I'd imagine that every Commando on the planet has had the main bearings replaced by now so it should have a "Superblend" bottom end. Typical Norton engineering......fit barrel shaped rollers to allow the crank to flex.

As for the other stuff, yes you're correct. Again, the electric start, left foot gearchange and rear disc brake were introduced with the MkIII. By MkIIA, they'd become a bit wheezy and restricted. An early 750 is actually a more exciting ride.

Blackal
21-03-07, 18:44
Have a trawl through the Norton Owners Club:

Nortons'R'Us (http://www.nortonownersclub.org/)

They were (and still are) stunning bikes, but I don't think I could get used to the brake/gear anomaly (or kick-starts on a high compression engine :blast )

On the plus side:

a) The sound from the exhausts (more like a pipe for the engine to shout down)

b) The wiring loom can be drawn on the back of a fag packet.


Mate of mine has a Dunstall Norton from the US (apparently raced there) - starts every time :thumb2

Al :D

Rob Farmer
21-03-07, 18:50
One of my favourite bikes :cool:

I think the guys have pretty much summed it up. The gearbox bearing is quite strange when it's on its way out. The kickstart slowly works its way down as you ride along :eek The 750 was the better engine but the frames/handling got better on the later bikes, apparently, the 850 motor only came about to suit the Yanks who wanted bigger cc engines :rolleyes:

There are some really badly fitted belt drive conversions, once fitted it's difficult to go back to chain.

Cracking bikes though. You will forgive them anything once you hear that exhaust, especially if its a well sorted 750 :cool:

cookie
21-03-07, 18:56
Classic Bike Commando "Dossier" here (http://www.classicbike.co.uk/pdf/618/217929.pdf)

everything you'll need to know i suspect :)

ELIMINATOR
21-03-07, 19:15
Thanks for the advice chaps, especially you Cookie, I've just read it all.

http://cgi.ebay.co.uk/ws/eBayISAPI.dll?ViewItem&rd=1&item=270100895979&ssPageName=STRK:MEWA:IT&ih=017

What do you think, lives in same town as me. I've got his number, I'll have a look at the weekend. Probably go beyond what I am prepared to pay,,, I think??????????

Current thoughts are that if I don't get on with it, I shouln't lose anything. Sounds like I'm trying to talk myself into it!

xbootie
21-03-07, 19:31
Must admit i have always fancied one too, either a mk2 or mk3, keep us updated as to what you get :thumb

ELIMINATOR
21-03-07, 20:01
NO NO NO.......IF IF IF :nenau

Schtum
21-03-07, 20:14
What do you think, lives in same town as me. I've got his number, I'll have a look at the weekend. Probably go beyond what I am prepared to pay,,, I think??????????

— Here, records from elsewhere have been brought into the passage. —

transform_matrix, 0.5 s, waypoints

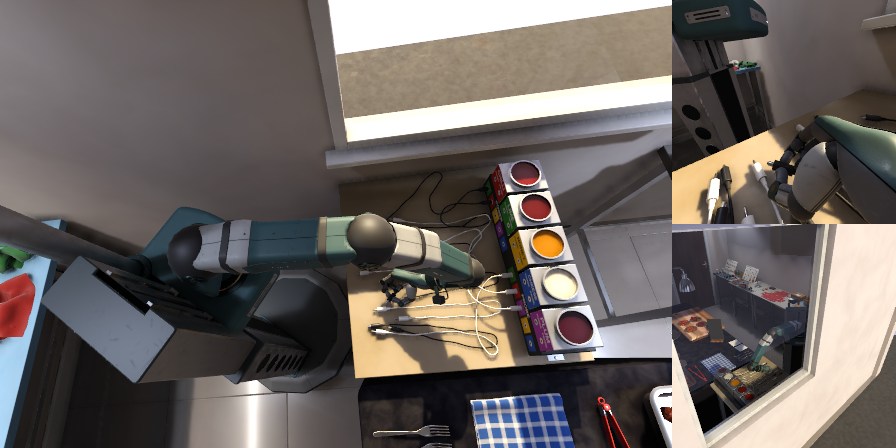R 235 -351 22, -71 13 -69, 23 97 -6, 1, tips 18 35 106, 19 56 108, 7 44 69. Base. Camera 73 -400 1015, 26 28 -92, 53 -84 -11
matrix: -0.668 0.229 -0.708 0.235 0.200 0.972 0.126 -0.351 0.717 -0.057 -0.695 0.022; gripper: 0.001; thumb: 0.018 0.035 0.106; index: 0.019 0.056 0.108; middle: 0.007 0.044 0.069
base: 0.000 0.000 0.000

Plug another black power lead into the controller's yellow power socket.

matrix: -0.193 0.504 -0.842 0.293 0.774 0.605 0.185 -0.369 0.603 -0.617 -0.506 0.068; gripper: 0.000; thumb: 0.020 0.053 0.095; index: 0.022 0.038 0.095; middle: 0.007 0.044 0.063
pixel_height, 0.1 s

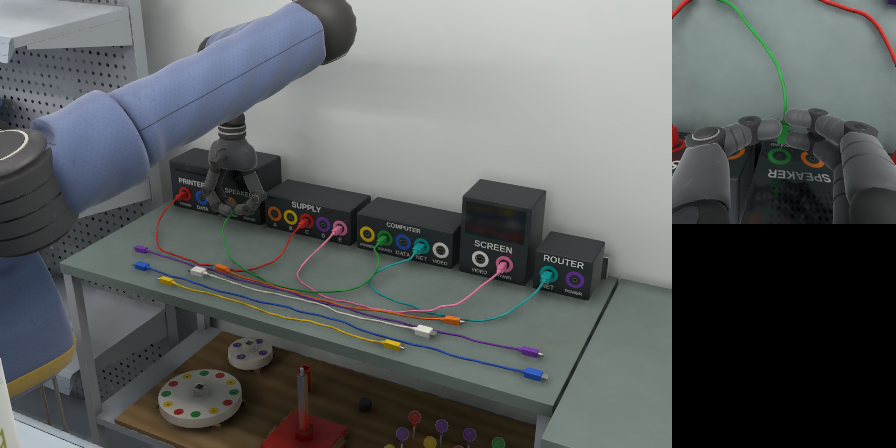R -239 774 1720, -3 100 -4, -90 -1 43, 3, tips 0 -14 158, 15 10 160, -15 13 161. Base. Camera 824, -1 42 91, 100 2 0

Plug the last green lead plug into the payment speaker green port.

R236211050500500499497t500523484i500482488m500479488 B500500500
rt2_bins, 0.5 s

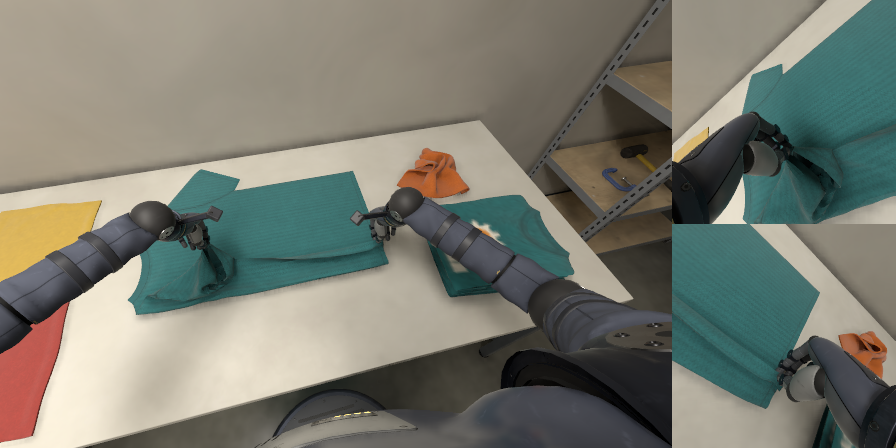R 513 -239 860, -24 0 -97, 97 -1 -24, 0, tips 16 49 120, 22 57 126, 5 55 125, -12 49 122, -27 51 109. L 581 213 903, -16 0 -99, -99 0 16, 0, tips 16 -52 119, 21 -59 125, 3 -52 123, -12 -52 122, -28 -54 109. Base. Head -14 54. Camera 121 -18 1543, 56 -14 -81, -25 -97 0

It's not original, if that matters. It's got an 18" rear rim instead of the original 19". It's also got a big disc brake on the front and the caliper doesn't look like the original Girling. It's been fitted with the US spec, or similar, handlebars. UK spec are a much nicer bend and even with those holding anything over a sustained 90 mph gets pretty tiring. Originally it would have been fitted with the annular discharge silencers with the large black caps in the centre of the outlet. It's been fitted with the earlier, 750 style, pea shooter reverse cone silencers. That used to be a desirable mod, I had them on my MkIII. I don't know how it's viewed nowadays.

alimey4u2
21-03-07, 20:16
Watch out for thin or pitted chrome on the fork stantions & wheels. Also; the clutch tended to slip after a while ( mine did. ) Nice bike for the year.....

Clive
21-03-07, 20:20
Probably go beyond what I am prepared to pay,,, I think??????????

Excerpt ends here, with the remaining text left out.